Christmas in Seattle

September 24, 2008
Where are you from? I'm from sunny Los Angeles. We used to live near Disneyland, my mom and me, but then we moved to Seattle when I was seven. We came here in the summer and its Christmas time right now. We don't have money and live in an apartment, so that means no tree, no decorations. I did make some cookies and set out some milk for Santa when he comes. I had a whole list of toys I wanted, ones we couldn't afford. I wanted some toys for my first kitten, Twister, who we got during Halloween.

We didn't name my cat. Mom says he came with the name. It must be because his little tail curls around like a pig's. He's so small I can hold him with one arm and mom can just carry him in her one hand. He's gotten a bit bigger since we rescued him. Hopefully, he likes his first Christmas.
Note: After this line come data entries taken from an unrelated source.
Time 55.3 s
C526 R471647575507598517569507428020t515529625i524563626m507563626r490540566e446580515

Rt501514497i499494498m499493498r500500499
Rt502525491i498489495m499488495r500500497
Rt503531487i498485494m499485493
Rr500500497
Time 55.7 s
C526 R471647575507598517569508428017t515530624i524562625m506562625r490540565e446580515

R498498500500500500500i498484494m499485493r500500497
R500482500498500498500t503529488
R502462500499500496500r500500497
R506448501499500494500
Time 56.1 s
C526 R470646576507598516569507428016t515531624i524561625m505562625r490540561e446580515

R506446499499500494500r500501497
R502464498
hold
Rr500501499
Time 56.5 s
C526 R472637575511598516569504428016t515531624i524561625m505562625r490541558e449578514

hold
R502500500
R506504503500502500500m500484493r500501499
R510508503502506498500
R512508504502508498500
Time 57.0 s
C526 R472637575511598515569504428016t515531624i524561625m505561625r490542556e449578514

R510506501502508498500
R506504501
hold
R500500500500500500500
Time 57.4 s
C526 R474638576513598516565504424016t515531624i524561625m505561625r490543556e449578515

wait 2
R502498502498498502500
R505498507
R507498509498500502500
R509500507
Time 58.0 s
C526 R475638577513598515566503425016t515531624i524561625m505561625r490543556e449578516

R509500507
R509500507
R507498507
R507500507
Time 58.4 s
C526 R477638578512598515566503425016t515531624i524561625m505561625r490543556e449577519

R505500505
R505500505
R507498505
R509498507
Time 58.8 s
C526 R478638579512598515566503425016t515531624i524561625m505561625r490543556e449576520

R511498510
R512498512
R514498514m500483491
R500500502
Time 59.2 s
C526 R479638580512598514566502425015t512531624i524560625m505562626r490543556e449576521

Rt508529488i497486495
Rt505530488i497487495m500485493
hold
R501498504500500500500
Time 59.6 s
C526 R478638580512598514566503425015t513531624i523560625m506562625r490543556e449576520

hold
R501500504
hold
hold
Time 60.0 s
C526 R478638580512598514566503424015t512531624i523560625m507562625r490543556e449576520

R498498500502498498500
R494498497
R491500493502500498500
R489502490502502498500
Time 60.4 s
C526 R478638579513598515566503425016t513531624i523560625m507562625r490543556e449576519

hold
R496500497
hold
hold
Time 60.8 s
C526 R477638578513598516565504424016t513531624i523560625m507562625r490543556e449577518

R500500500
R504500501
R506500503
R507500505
I went to bed when my mom told me to, so excited about the next morning. Mom and I shared a room, but most of the time we went to bed at different times. I slipped out of the clothes I'd been wearing all day and into a large T-shirt that I typically wore to bed. Normally, at my Gramma’s house, we had three trees and stockings for the eight that still lived there and the others who popped in and out all Christmas Day. It was hard to get comfortable in the bed, but that may have been because I was too excited about what would be happening when I woke up. I wanted to see if I could spot Santa and tell him thank you for giving gifts to all the little children of the world. But I wasn't able to get up after I fell asleep.

I ran out of the room I shared with my mom the moment I woke up to see the big surprise that was there, in my living room. My jaw dropped at the sight of a fully decorated Christmas tree. It had tons of ornaments and lights on it. Plus, there were so many presents piled below it.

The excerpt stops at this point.